Today’s telescopes can see better and farther than ever, but they have become expensive: NASA’s Kepler spacecraft, which discovered planets orbiting far-away stars, and the Large Synoptic Survey Telescope nearing completion in Chile, for example, each cost about half a billion dollars.

Researchers at Lockheed Martin have a radical proposal: Build the observatory without the telescope—sort of. The idea, called Segmented Planar Imaging Detector for Electro-optical Reconnaissance, or SPIDER, begins with large arrays of silicon chips called photonic integrated circuits (PICs). Each chip in SPIDER takes a wide-open image, like a mirror with no focusing point. Then a computer combines the images, gradually eliminating the blurring, in a method called interferometry. By the time thousands of PICs are combined, the image should be as sharp as one produced by a large—and expensive—telescope mirror.

“The biggest advantage of using PICs in place of traditional telescope focusing is the shrinkage in size,” says Qing Gu, a photonics researcher at the University of Texas at Dallas. The telescope’s length, once determining its magnifying power, can now be shortened to the size of a flat detector with PICs sitting side by side. “The 3D problem becomes a 2D problem,” says Gu.

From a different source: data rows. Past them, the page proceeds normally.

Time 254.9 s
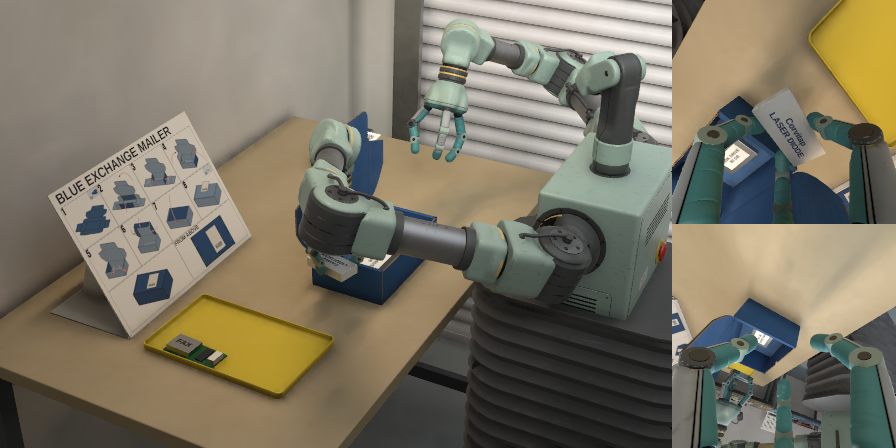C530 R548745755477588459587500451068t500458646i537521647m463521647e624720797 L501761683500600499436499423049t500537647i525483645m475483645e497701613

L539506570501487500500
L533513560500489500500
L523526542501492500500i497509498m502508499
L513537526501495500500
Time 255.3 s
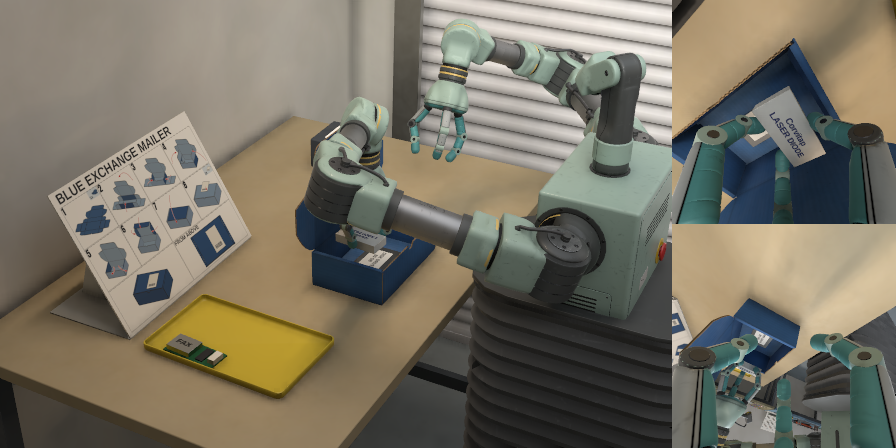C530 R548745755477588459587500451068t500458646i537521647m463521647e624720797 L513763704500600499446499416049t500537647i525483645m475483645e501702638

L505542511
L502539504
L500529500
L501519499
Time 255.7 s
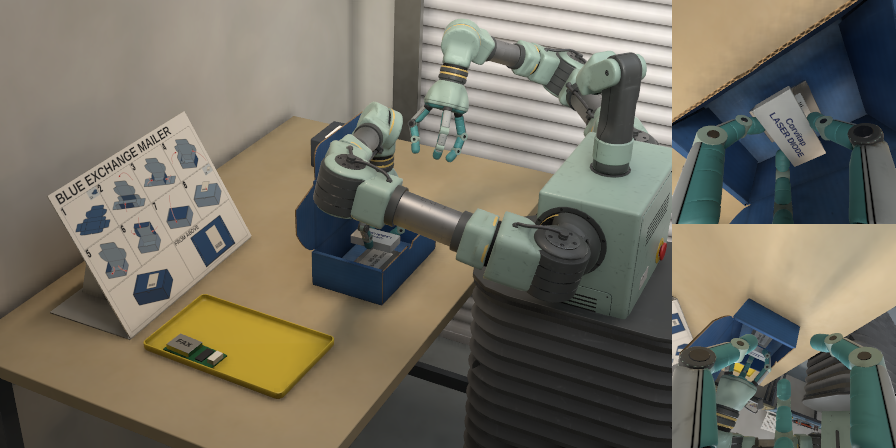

The first SPIDER, with 30 PICs, isn’t yet a substitute for professional telescopes, and it will be some years before one is; Lockheed is calling it “generation-after-next” technology. Gu (who is not involved with SPIDER) notes that PICs currently respond, for example, only to a small range of light wavelengths (a single color), while classical telescopes can process a much wider range.

By eliminating mirrors and the structure needed to support them, SPIDER could reduce a telescope’s mass by up to 90 percent—a major benefit if it’s being launched into space. With SPIDER, future space telescopes could see farther, while costing much less.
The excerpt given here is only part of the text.